Ragam ancaman tersebut menunjukkan bahwa keamanan siber tidak lagi dapat ditempatkan sebagai persoalan teknis yang berdiri sendiri. Ancaman dapat beririsan dengan operasi militer, informasi, komunikasi, serta infrastruktur strategis.
Karena itu, Ari menekankan pentingnya integrasi dan koordinasi antarkomponen pertahanan melalui konsep Joint National Operation Center (JNOC). Pusat operasi bersama tersebut dipandang relevan untuk menghadapi ancaman lintas domain yang semakin kompleks.
“Ancaman kontemporer dapat menggabungkan dimensi militer, siber, informasi, infrastruktur, dan aspek strategis lainnya. Karena itu, diperlukan integrasi dan koordinasi antarkomponen melalui konsep JNOC agar respons terhadap ancaman lintas domain dapat dilakukan secara terpadu,” ujar Ari.

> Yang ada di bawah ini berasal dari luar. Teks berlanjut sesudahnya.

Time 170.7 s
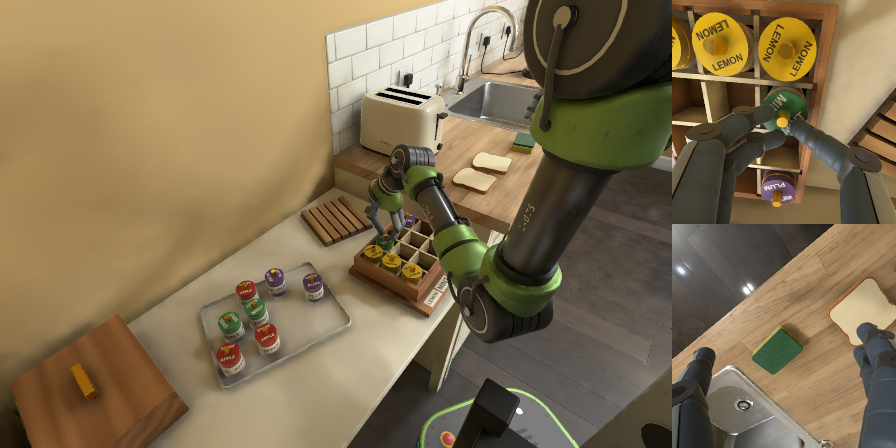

Dekan Fakultas Manajemen Pertahanan Unhan RI Mayjen TNI Dr. Fitry Taufiq Sahary, S.E., M.M., M.Kom (AI)., yang memberikan tanggapan dalam forum tersebut, menilai perubahan karakter ancaman menuntut pertahanan Indonesia untuk tidak lagi melihat teknologi digital secara sektoral.
“Perkembangan teknologi digital telah mengubah cara kita memahami pertahanan. Ancaman dapat muncul secara simultan di berbagai domain dan saling memperkuat satu sama lain. Karena itu, pembangunan kekuatan pertahanan harus diikuti kemampuan integrasi, interoperabilitas, sumber daya manusia, serta tata kelola yang mampu merespons ancaman secara cepat dan terpadu,” ucapnya.